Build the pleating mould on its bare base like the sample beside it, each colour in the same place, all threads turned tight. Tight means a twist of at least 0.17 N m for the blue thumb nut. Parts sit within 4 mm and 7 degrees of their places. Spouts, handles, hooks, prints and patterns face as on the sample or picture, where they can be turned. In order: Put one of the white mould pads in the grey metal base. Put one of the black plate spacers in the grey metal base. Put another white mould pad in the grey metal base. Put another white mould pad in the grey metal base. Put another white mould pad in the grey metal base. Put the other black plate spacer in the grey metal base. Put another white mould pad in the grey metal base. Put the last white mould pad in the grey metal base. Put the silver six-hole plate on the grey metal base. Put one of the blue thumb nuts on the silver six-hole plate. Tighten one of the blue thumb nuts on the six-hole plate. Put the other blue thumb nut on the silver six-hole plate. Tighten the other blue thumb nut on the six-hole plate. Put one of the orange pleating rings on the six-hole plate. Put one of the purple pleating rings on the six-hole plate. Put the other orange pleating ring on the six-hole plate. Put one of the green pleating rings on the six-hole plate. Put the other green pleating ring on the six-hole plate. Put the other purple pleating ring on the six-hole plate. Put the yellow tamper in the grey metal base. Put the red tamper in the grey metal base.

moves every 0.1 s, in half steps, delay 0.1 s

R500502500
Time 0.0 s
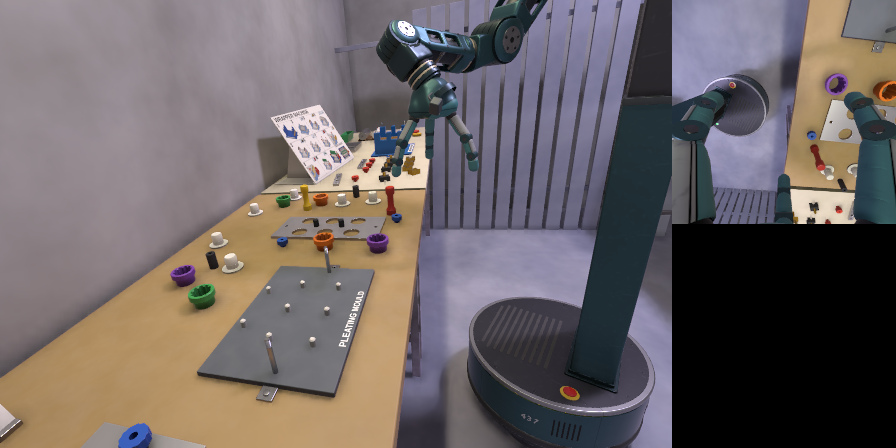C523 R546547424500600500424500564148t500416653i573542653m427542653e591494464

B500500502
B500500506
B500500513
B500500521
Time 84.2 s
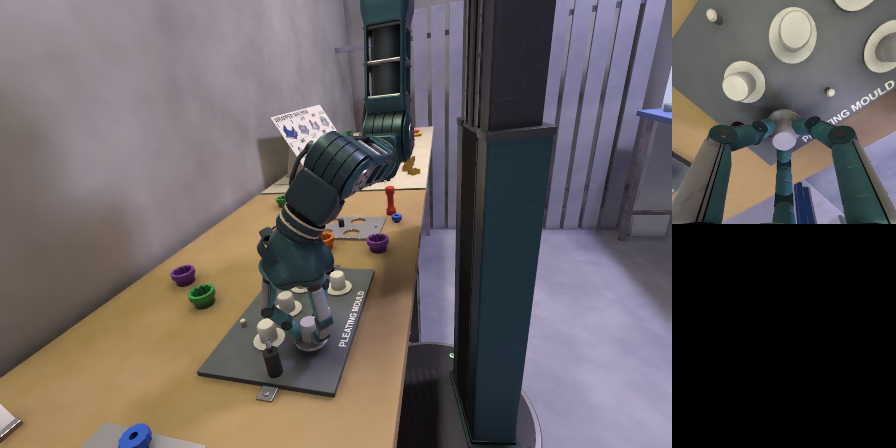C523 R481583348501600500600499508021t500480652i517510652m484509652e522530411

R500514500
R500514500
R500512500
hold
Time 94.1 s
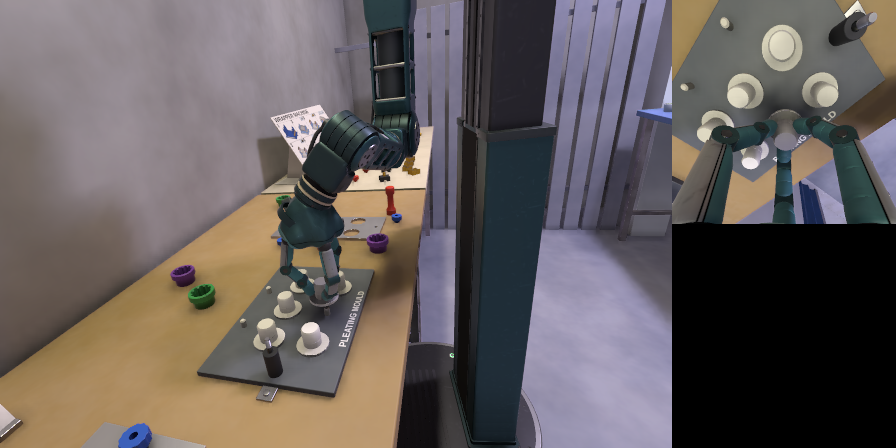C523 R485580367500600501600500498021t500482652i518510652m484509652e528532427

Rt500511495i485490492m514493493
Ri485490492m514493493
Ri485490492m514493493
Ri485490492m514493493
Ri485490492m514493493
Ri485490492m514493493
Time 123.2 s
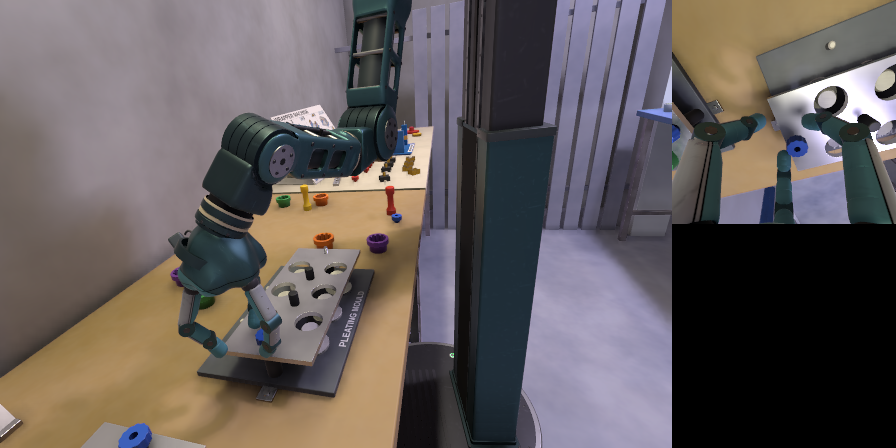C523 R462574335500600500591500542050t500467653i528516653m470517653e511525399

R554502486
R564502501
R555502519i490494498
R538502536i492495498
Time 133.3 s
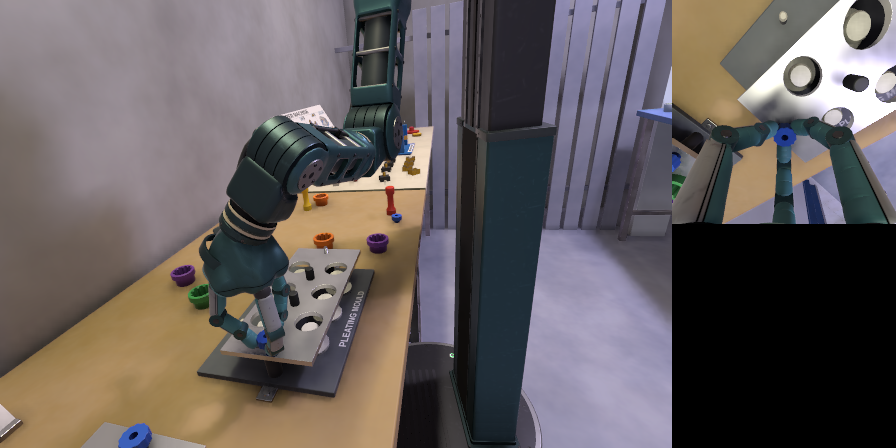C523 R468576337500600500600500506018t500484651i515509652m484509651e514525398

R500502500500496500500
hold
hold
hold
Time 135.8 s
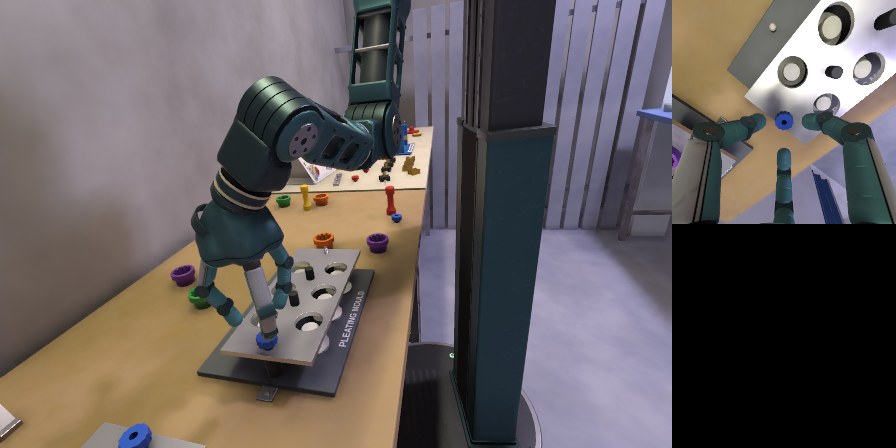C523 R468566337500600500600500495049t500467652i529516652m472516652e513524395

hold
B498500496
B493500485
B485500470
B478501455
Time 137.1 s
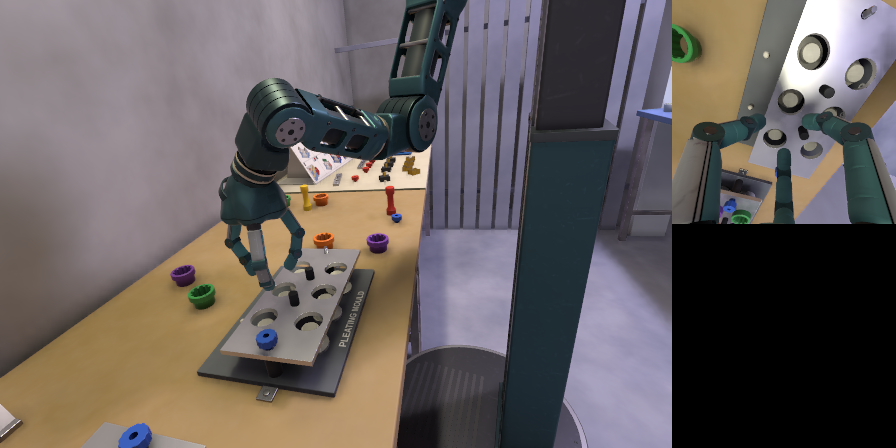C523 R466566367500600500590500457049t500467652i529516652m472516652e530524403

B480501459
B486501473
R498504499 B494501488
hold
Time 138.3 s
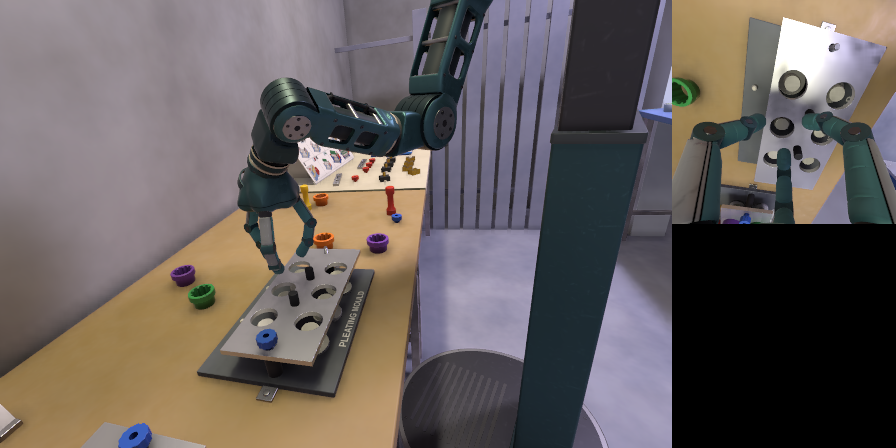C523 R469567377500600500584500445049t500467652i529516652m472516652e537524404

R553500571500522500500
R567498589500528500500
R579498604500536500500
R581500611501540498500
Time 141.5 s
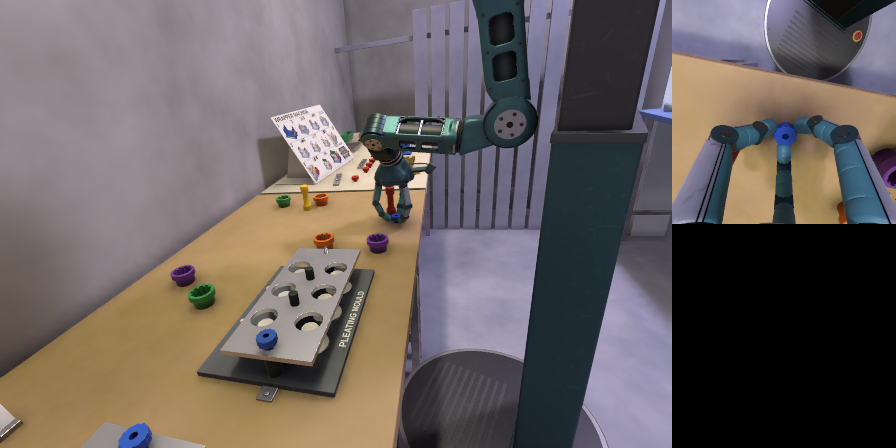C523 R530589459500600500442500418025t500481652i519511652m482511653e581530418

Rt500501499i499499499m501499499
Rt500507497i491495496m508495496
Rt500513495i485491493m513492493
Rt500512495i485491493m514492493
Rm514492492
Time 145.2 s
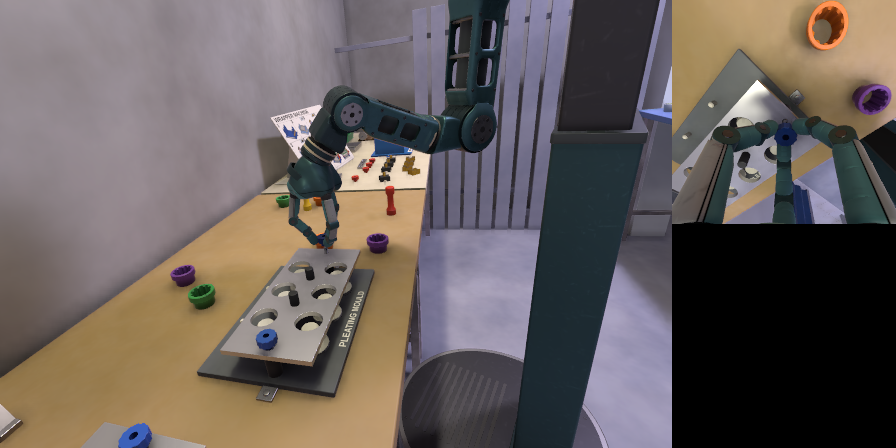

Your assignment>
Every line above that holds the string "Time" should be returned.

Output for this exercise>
Time 0.0 s
Time 84.2 s
Time 94.1 s
Time 123.2 s
Time 133.3 s
Time 135.8 s
Time 137.1 s
Time 138.3 s
Time 141.5 s
Time 145.2 s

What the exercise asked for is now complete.